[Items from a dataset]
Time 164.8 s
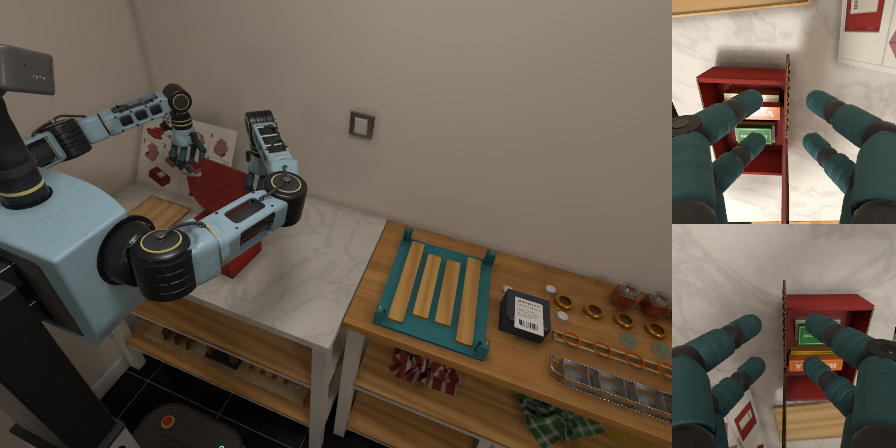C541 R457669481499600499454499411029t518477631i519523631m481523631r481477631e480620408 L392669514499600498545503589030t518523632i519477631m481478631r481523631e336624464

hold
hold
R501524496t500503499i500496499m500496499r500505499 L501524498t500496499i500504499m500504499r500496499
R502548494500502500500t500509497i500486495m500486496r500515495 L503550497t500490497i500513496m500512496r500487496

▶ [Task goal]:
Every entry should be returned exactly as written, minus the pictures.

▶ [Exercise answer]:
Time 164.8 s
C541 R457669481499600499454499411029t518477631i519523631m481523631r481477631e480620408 L392669514499600498545503589030t518523632i519477631m481478631r481523631e336624464

hold
hold
R501524496t500503499i500496499m500496499r500505499 L501524498t500496499i500504499m500504499r500496499
R502548494500502500500t500509497i500486495m500486496r500515495 L503550497t500490497i500513496m500512496r500487496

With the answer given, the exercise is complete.